In April 2007, the Board recommended shareholder approval of a proposal to allow the
use of leverage in the management of Fund assets to potentially increase yield.

3.

In July 2007, the Board authorized the adoption of a level-distribution plan pursuant to
which the Trust will make monthly distributions at a minimum annual rate of 7.25%. The
plan took effect in September 2007.

In addition, the Board reviews, and will continue to review, the Fund’s
discount at quarterly meetings and has an open-market repurchase plan
in effect

 

5. Shareholder Proposal to Open-End

The Board believes that these actions are meaningful and responsive to
the dissidents’ expressed concern about the Fund’s discount.

The Board believes these actions should be afforded an opportunity to
serve their intended purpose prior to taking any further actions to address
the Fund’s discount.

 

5. Shareholder Proposal to Open-End

Open-ending the Fund represents a change to a core characteristic of
the Fund as in investment.  

Open-end funds must grapple with the constant inflow and outflow of
funds, requiring that a certain portion of the Fund’s assets not be
invested.  As a closed-end fund, however, the Fund may remain fully
invested and therefore realize higher returns.

Open-end funds cannot use leverage, and are encumbered by SEC rules
that limits the ability to invest in potentially attractive illiquid securities.

Open-ending the Fund would effectively increase Fund expenses.

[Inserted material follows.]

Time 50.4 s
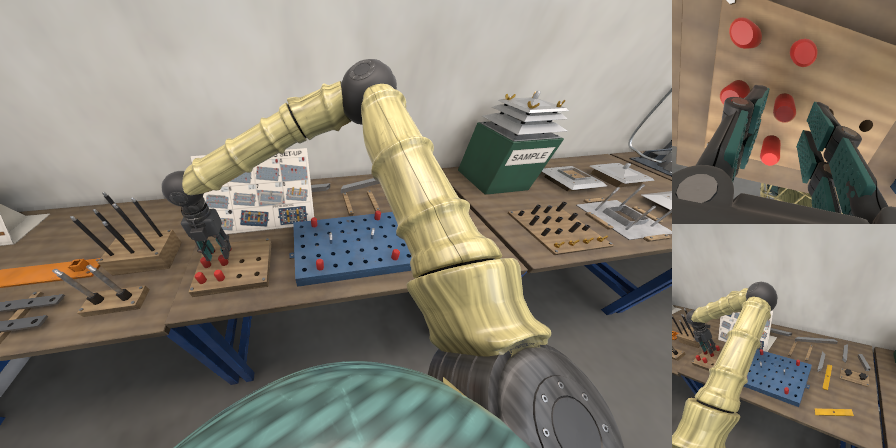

Open-ending the Fund could negatively impact returns and portfolio
management.

 

Forward-Looking Statements

Statements made in this presentation that look forward in time involve
risks and uncertainties and are forward-looking statements within the
meaning of the Private Securities Litigation Reform Act of 1995. Such
risks and uncertainties include, without limitation, the adverse effect from
a decline in the securities markets or a decline in the Fund’s
performance, a general downturn in the economy, competition from other
closed-end investment companies, changes in government policy or
regulation, inability of the Fund's investment adviser to attract or retain
key employees, inability of the Fund to implement its investment strategy,
inability of the Fund to manage rapid expansion and unforeseen costs
and other effects related to legal proceedings or investigations of
governmental and self-regulatory organizations.